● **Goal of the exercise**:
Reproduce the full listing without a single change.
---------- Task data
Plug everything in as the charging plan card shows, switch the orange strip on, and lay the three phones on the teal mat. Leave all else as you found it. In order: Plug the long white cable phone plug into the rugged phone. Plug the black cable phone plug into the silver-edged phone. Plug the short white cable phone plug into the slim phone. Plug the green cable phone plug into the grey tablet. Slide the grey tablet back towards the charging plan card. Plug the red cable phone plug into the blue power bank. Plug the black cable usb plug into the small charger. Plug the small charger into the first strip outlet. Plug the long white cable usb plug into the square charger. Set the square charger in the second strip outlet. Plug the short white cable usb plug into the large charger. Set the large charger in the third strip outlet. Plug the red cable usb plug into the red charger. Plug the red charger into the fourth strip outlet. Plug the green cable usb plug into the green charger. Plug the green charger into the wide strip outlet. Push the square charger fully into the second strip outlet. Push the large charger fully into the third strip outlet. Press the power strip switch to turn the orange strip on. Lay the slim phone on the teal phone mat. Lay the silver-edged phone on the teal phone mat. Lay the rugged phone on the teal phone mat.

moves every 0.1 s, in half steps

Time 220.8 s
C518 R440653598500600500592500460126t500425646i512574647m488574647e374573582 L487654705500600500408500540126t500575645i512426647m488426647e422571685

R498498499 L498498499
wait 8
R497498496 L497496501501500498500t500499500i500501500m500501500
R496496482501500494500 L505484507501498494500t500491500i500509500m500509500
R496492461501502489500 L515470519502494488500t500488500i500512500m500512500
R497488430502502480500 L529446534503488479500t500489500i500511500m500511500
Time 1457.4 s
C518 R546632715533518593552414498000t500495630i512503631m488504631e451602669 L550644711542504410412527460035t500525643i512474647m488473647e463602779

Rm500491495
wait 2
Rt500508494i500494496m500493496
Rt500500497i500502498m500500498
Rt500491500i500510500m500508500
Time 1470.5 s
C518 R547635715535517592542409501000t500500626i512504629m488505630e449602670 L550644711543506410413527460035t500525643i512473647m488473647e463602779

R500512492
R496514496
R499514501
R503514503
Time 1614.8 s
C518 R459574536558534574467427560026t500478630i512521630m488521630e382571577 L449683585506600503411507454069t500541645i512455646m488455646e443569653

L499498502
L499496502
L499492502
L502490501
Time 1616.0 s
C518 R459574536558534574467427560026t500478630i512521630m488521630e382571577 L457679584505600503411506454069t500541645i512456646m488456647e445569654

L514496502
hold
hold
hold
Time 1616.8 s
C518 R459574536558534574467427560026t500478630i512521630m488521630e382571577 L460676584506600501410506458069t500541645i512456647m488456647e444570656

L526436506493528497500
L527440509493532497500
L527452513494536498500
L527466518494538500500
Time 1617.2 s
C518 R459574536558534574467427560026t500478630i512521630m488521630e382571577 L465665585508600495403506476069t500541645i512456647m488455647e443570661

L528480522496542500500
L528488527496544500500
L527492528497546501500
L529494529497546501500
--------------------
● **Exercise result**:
Plug everything in as the charging plan card shows, switch the orange strip on, and lay the three phones on the teal mat. Leave all else as you found it. In order: Plug the long white cable phone plug into the rugged phone. Plug the black cable phone plug into the silver-edged phone. Plug the short white cable phone plug into the slim phone. Plug the green cable phone plug into the grey tablet. Slide the grey tablet back towards the charging plan card. Plug the red cable phone plug into the blue power bank. Plug the black cable usb plug into the small charger. Plug the small charger into the first strip outlet. Plug the long white cable usb plug into the square charger. Set the square charger in the second strip outlet. Plug the short white cable usb plug into the large charger. Set the large charger in the third strip outlet. Plug the red cable usb plug into the red charger. Plug the red charger into the fourth strip outlet. Plug the green cable usb plug into the green charger. Plug the green charger into the wide strip outlet. Push the square charger fully into the second strip outlet. Push the large charger fully into the third strip outlet. Press the power strip switch to turn the orange strip on. Lay the slim phone on the teal phone mat. Lay the silver-edged phone on the teal phone mat. Lay the rugged phone on the teal phone mat.

moves every 0.1 s, in half steps

Time 220.8 s
C518 R440653598500600500592500460126t500425646i512574647m488574647e374573582 L487654705500600500408500540126t500575645i512426647m488426647e422571685

R498498499 L498498499
wait 8
R497498496 L497496501501500498500t500499500i500501500m500501500
R496496482501500494500 L505484507501498494500t500491500i500509500m500509500
R496492461501502489500 L515470519502494488500t500488500i500512500m500512500
R497488430502502480500 L529446534503488479500t500489500i500511500m500511500
Time 1457.4 s
C518 R546632715533518593552414498000t500495630i512503631m488504631e451602669 L550644711542504410412527460035t500525643i512474647m488473647e463602779

Rm500491495
wait 2
Rt500508494i500494496m500493496
Rt500500497i500502498m500500498
Rt500491500i500510500m500508500
Time 1470.5 s
C518 R547635715535517592542409501000t500500626i512504629m488505630e449602670 L550644711543506410413527460035t500525643i512473647m488473647e463602779

R500512492
R496514496
R499514501
R503514503
Time 1614.8 s
C518 R459574536558534574467427560026t500478630i512521630m488521630e382571577 L449683585506600503411507454069t500541645i512455646m488455646e443569653

L499498502
L499496502
L499492502
L502490501
Time 1616.0 s
C518 R459574536558534574467427560026t500478630i512521630m488521630e382571577 L457679584505600503411506454069t500541645i512456646m488456647e445569654

L514496502
hold
hold
hold
Time 1616.8 s
C518 R459574536558534574467427560026t500478630i512521630m488521630e382571577 L460676584506600501410506458069t500541645i512456647m488456647e444570656

L526436506493528497500
L527440509493532497500
L527452513494536498500
L527466518494538500500
Time 1617.2 s
C518 R459574536558534574467427560026t500478630i512521630m488521630e382571577 L465665585508600495403506476069t500541645i512456647m488455647e443570661

L528480522496542500500
L528488527496544500500
L527492528497546501500
L529494529497546501500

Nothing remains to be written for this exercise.